The more market share the leader gains, the more the benefits flow and hence you end up with a natural tendency towards monopolies in these markets governed by what Arthur calls "increasing returns".

Once momentum is established and as more and more customers are drawn to the leading player the offer becomes more valuable and more difficult for rivals to challenge. Eventually the leader goes on to dominate or monopolise that category at the expense of all but the smallest of niche rivals.

A typical pattern for new markets subject to increasing returns involves:

  • An initial period of jockeying for positions among a number of players
  • One player begins to assert dominance over its market rivals
  • Standards are set or de-facto standards emerge and gain market acceptance
  • Increasing returns start to kick in thus further favouring the leader
  • The leader's market share increases often to the point of annihilating all but its niche competitors

This contrasts to "traditional" industries, say for example in car manufacturing where there's room and indeed drivers for a number of global players to compete. That's because most traditional industries are subject to diminishing returns where, beyond a certain point, there are increased costs and diminishing benefits for competitors to take further market share from their competitors. In these industries, happily this leads to competition naturally flourishing.

One clear example of "increasing returns" Arthur gives is that of the home VCR market where two standards emerged at the same time – VHS and Beta. For about a year, when the market for VCRs was just beginning it was neck and neck until VHS for a number of reasons – planning, strategy and plain good luck – emerged slightly ahead. Then as more people had VHS machines, more video rental stores would stock larger ranges of rental tapes. Also, because people could only share tapes with family and friends who had the same kind of machine it became more and more valuable to have a VHS machine. And so the market moved quickly to one of total domination by one standard or "platform".

Famously, the Beta videotape standard was thought by pundits to be technically superior. Whether it was or wasn't remains irrelevant – the lesson is that while Sony's Beta format was first to market in 1975, by 1978 JVC's rival VHS format had overtaken and by 1989 VHS had achieved such market dominance that Sony's Beta format wasn't able to survive – even as a niche player.

Microsoft also experienced the good fortune of increasing returns in the PC operating system . Firstly with DOS, their maiden product and later with Windows and Windows-based applications including Word, Excel, and Powerpoint. Indeed, Brian Arthur's theories were brought to bear on the antitrust (anti-monopoly) case that was brought upon Microsoft in the 1990s by the United States government. Brian Arthur maintains increasing returns applies in "knowledge-based" industries.

In the internet-powered global digital economy, all businesses are knowledge-based and involve the sharing of rich information in particular formats and standards.
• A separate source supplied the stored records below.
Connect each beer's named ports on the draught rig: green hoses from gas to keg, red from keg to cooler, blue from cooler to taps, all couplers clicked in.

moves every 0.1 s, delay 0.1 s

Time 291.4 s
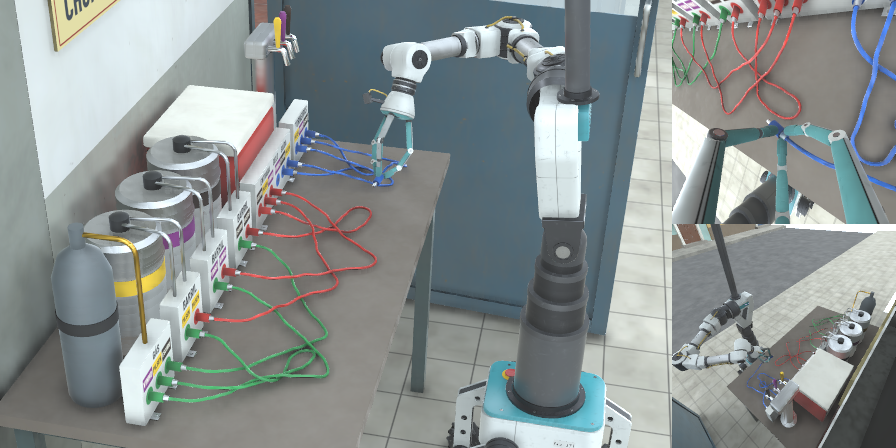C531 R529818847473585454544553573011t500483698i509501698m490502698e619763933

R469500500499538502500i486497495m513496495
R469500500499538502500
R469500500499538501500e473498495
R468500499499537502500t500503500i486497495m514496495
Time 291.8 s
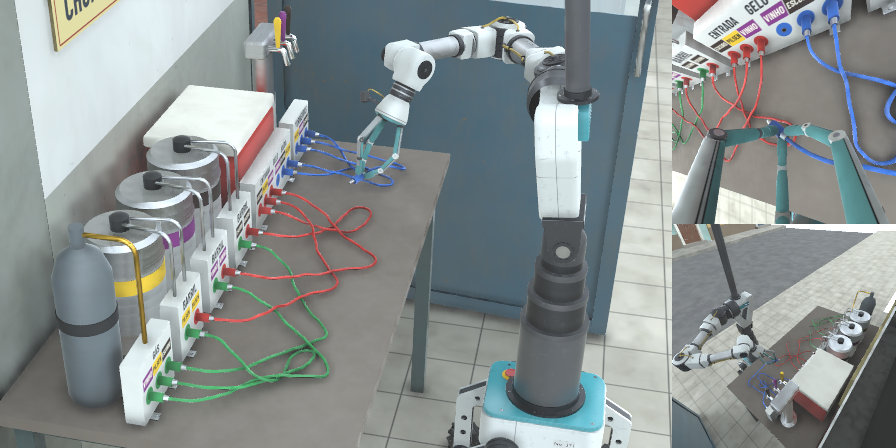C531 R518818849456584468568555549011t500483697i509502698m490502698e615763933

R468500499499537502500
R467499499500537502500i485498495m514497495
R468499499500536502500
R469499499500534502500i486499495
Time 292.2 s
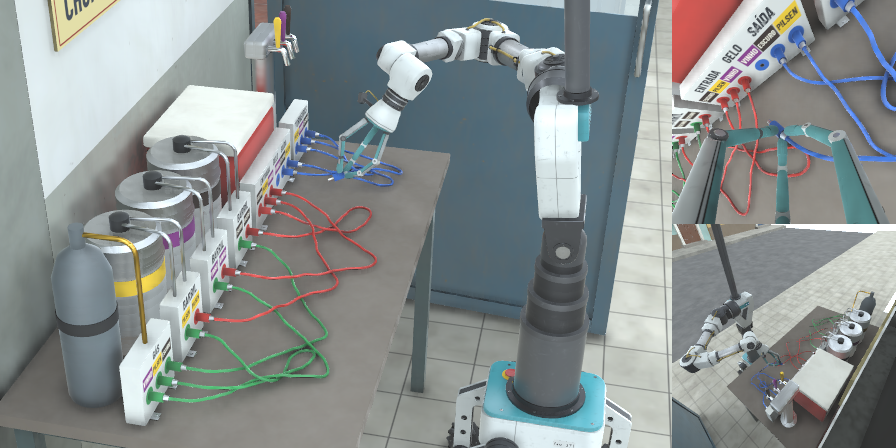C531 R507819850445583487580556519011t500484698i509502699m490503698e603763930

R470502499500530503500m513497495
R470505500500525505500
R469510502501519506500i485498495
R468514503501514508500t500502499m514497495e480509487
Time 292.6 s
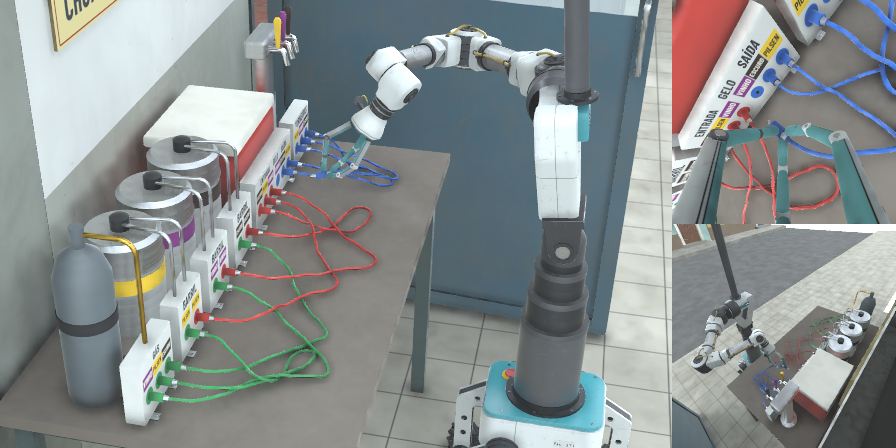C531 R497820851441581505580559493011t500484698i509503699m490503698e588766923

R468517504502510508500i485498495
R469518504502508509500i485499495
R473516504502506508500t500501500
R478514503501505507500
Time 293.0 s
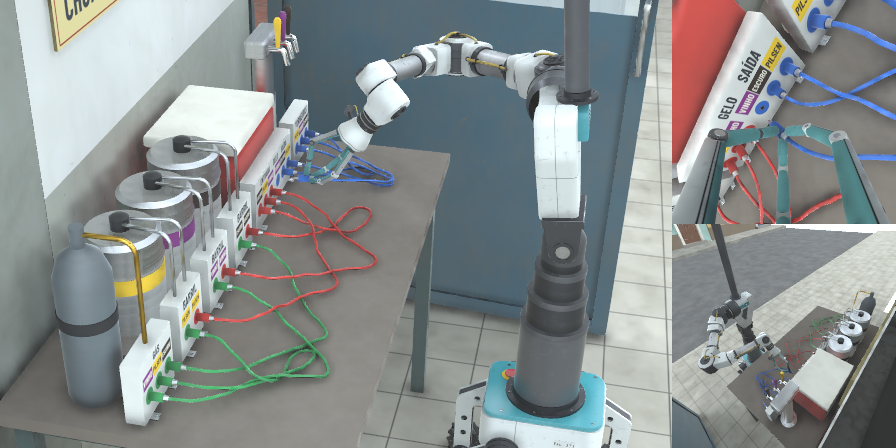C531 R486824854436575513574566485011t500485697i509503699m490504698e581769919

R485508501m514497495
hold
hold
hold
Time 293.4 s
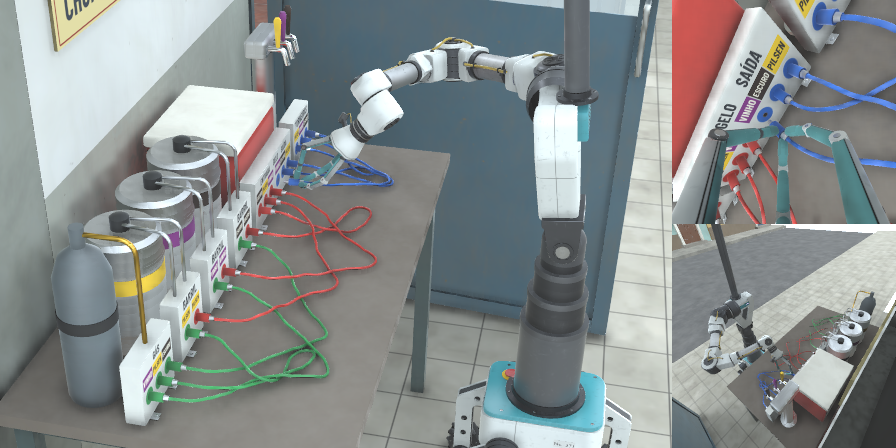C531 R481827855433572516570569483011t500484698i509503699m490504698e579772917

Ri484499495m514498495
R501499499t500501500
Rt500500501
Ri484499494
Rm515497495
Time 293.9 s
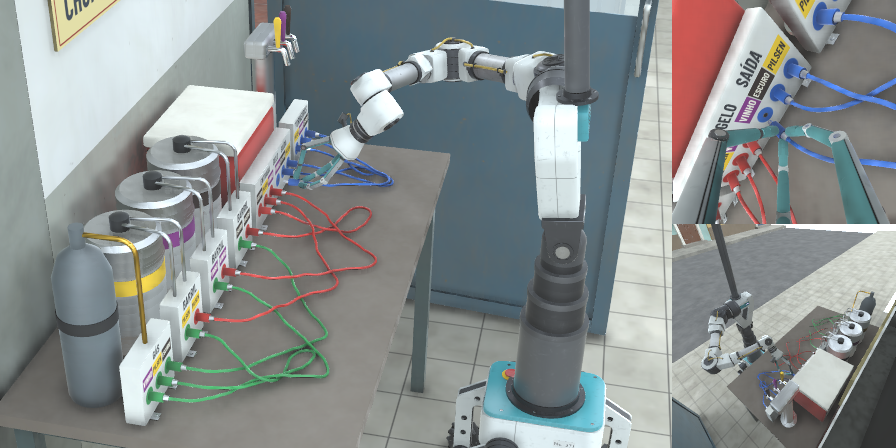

Netscape founder Marc Andreesson has written of how software is "eating" traditional industries, describing how various online businesses have completely annihilated their incumbent offline rivals like Amazon vs Borders and Netflix vs Blockbuster.

Online gravity loves big winners. And increasing returns is like high-octane fuel or perhaps aviation gas that is further accelerating the formation of new superstar companies on the one hand, while simultaneously completely decimating their foes and traditional economy rivals.

Online gravity is transforming many of our industries and warrants close attention and further study by government policy makers and business leaders alike.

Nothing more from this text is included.